Does it really matter whether these accounts are fake or genuine? Either way, the content is worthless.
Worthless to you and me, yes. But we all know people that get, read and respond to dozens of tweets every day.
It matters because the advertisers are paying for eyeballs on their content. 10 million views by real people are much more valuable than 1 million views. Don’t you get that?
Yes it is relevant, because the entire journalism industry feeds off twitter
Yes, that is also stupid, but it is the way it is… which is why it does matter if there are fake voices twisting the conversation.
Wait! What? To my knowledge Twitter has no integrity…it authors nothing, creates nothing, contributes nothing. It simply has the power to decide who gets to post and not post, and has done a very poor job of displaying any type of integrity in that regard.
The same can be said of prestige. Twitter itself has no prestige. It depends on the prestige of its “tweeters” for that. And given that the vast majority are totally unknown, a significant number of them are trolls, and (if Musk is right) many, if not a majority are “bots” and not actual people, what prestige does Twitter actually have?
It seems to me the world is watching this with a largely bemused attitude, anticipating the inevitable bust of something that was hyped to have incredible substance but everyone knows has no substance at all. We’re all standing off, observing a slow motion train wreck in process. It is entertainment at best. It is definitely not news.
They’re both getting what they deserve. Musk is a showman who flouts SEC at every turn. Twitter is a cesspool that the world would be better off without. That’s why it’s hilarious watching supposedly smart people wrangle with the question Musk begged: How much is Twitter worth? Turns out… nobody can find out what value it really offers to society. In the hysterical claim that it’s the last best hope for a digital town square, all of Twitter’s competitors who actually stand up for free speech (most notably Gab) are standing off to the side chuckling, wondering when everyone else will wake up from their Stockholm Syndrome.

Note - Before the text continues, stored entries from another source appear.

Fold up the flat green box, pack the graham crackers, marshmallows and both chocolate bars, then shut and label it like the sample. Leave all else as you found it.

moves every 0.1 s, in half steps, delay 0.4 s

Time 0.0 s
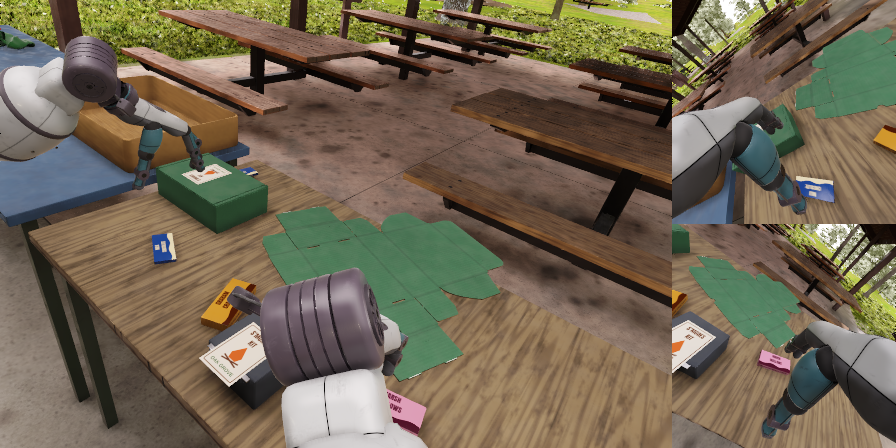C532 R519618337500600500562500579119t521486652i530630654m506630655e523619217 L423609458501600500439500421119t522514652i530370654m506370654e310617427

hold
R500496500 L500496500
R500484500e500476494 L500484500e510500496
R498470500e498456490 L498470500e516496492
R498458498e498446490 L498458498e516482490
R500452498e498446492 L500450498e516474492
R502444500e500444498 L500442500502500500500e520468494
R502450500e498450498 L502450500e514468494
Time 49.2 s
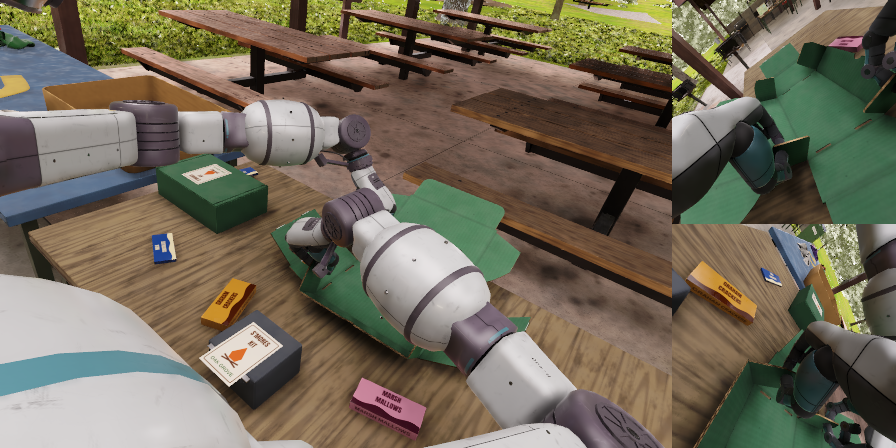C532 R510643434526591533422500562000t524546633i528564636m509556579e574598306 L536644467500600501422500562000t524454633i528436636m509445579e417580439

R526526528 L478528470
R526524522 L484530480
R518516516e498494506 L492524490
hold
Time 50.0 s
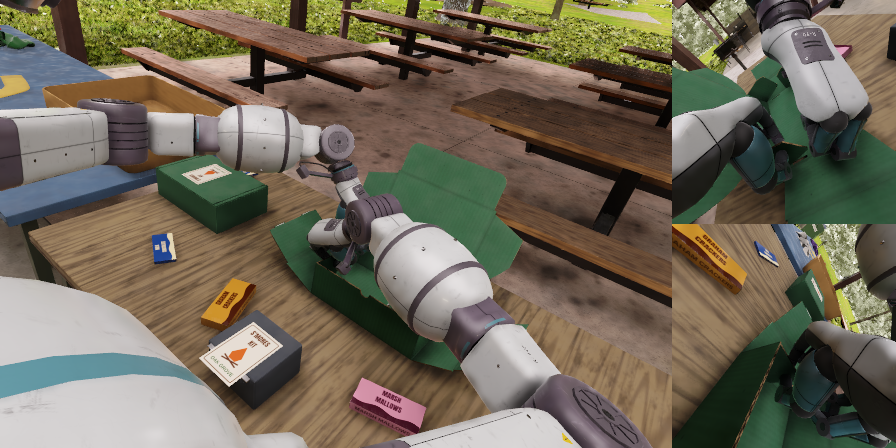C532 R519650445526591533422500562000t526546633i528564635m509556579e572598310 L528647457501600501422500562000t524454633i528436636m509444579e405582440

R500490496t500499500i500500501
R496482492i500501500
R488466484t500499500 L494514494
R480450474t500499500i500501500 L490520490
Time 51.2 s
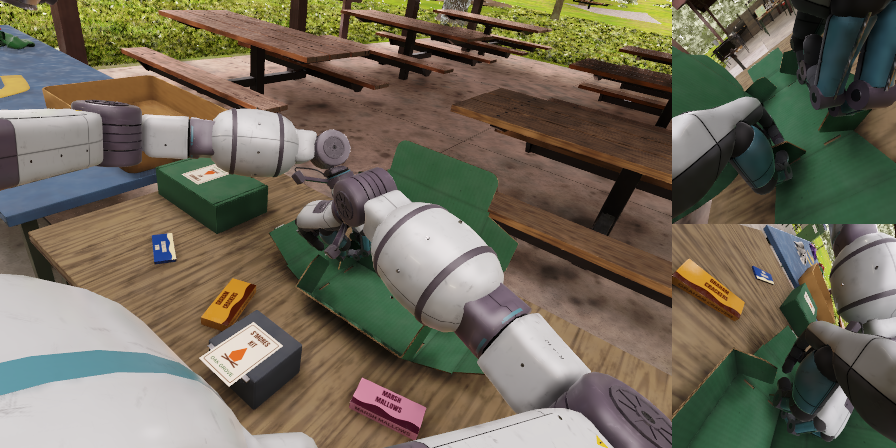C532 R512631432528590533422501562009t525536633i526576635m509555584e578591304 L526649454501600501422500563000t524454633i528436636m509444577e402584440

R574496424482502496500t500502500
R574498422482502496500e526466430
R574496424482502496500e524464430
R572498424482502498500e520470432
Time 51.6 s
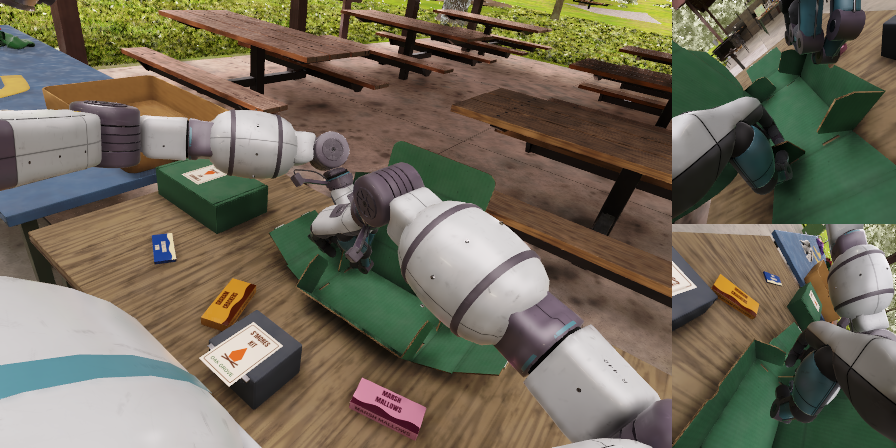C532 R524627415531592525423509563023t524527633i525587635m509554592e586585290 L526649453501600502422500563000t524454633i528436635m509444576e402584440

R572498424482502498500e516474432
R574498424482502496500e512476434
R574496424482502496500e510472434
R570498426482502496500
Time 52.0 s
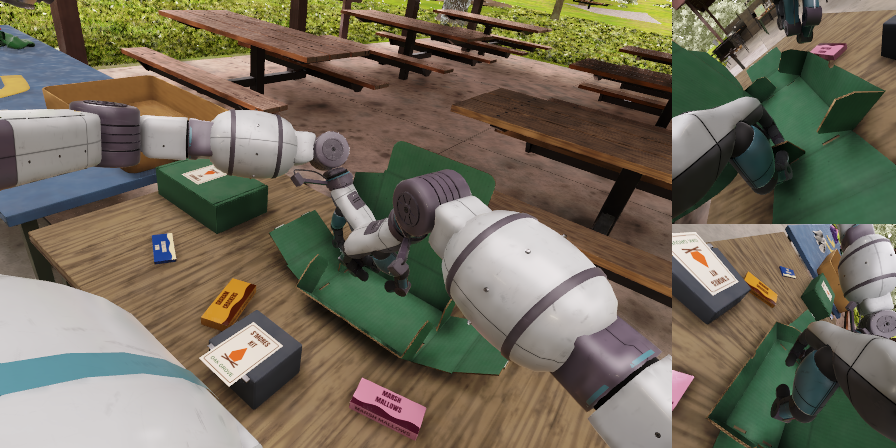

I’ve wondered if this, like that weird exercise awhile back wherein Musk left it up to a twit-vote whether or not he sold a significant chunk of Tesla stock, weren’t both clever ways to allow him to sell some of his stock without driving it’s price down in the process.
In addition to showing he can do what he likes, as the author points out, Musk also reveals the base motives of the woke corporate and media elites behind their sanctimonious smokescreens.